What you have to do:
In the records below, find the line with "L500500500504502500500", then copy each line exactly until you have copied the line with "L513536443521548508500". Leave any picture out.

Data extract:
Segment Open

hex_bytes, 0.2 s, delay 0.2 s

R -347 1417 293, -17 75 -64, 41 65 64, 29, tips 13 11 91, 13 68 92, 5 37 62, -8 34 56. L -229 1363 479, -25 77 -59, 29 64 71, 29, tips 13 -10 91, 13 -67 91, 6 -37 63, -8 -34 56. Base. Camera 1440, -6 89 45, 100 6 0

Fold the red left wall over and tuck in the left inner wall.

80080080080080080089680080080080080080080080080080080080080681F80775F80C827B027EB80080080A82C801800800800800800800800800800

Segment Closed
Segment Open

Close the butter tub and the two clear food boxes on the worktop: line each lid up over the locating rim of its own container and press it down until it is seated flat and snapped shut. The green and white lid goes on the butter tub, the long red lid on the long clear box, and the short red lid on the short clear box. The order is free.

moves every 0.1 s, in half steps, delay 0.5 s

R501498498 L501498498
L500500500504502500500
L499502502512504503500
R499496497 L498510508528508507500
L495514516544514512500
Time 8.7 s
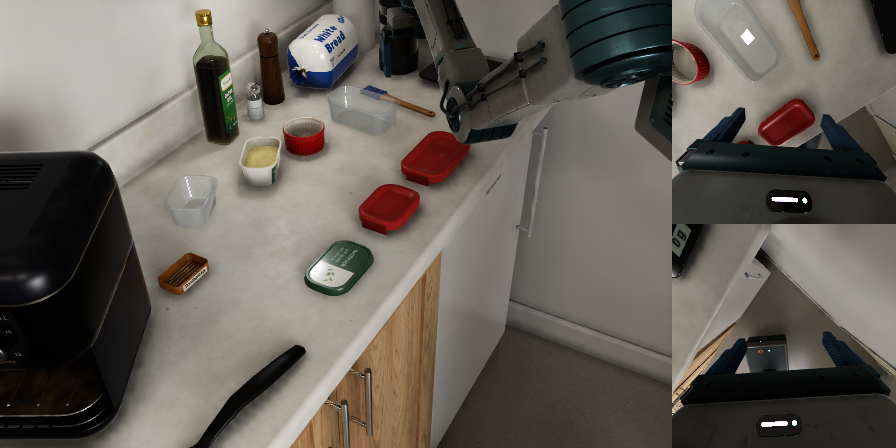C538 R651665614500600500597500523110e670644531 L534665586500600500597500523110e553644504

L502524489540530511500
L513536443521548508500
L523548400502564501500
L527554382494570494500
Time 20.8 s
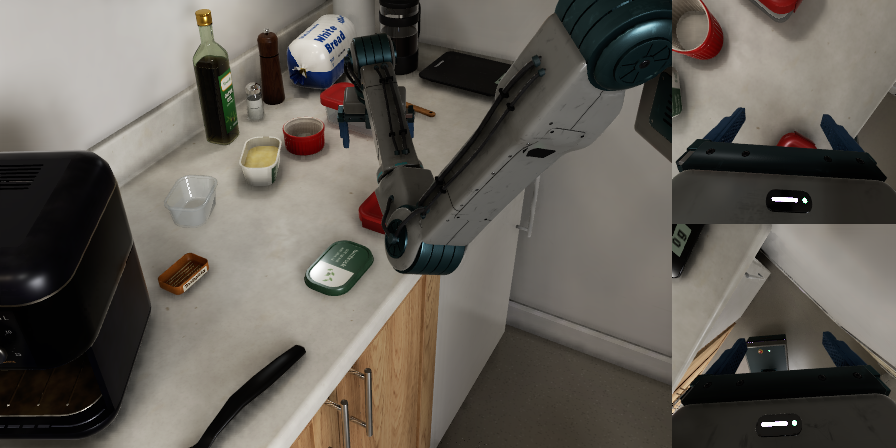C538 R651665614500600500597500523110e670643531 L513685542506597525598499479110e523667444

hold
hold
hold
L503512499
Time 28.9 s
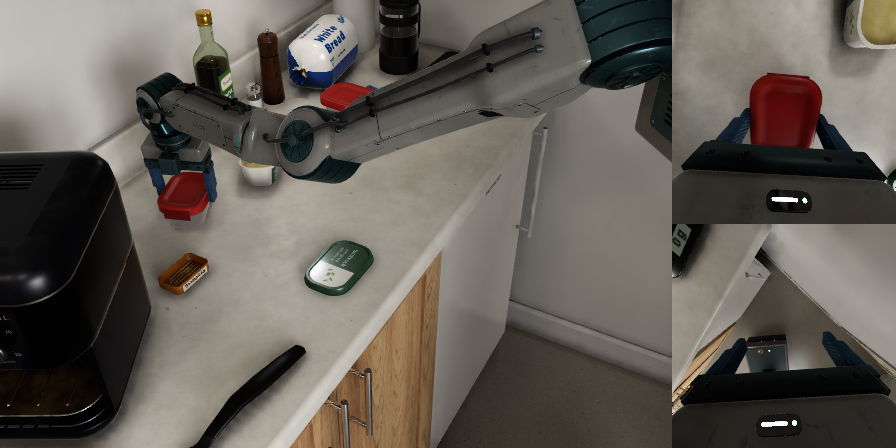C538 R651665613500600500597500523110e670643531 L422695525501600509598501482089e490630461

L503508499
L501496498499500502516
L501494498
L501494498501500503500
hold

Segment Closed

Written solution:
L500500500504502500500
L499502502512504503500
R499496497 L498510508528508507500
L495514516544514512500
Time 8.7 s
C538 R651665614500600500597500523110e670644531 L534665586500600500597500523110e553644504

L502524489540530511500
L513536443521548508500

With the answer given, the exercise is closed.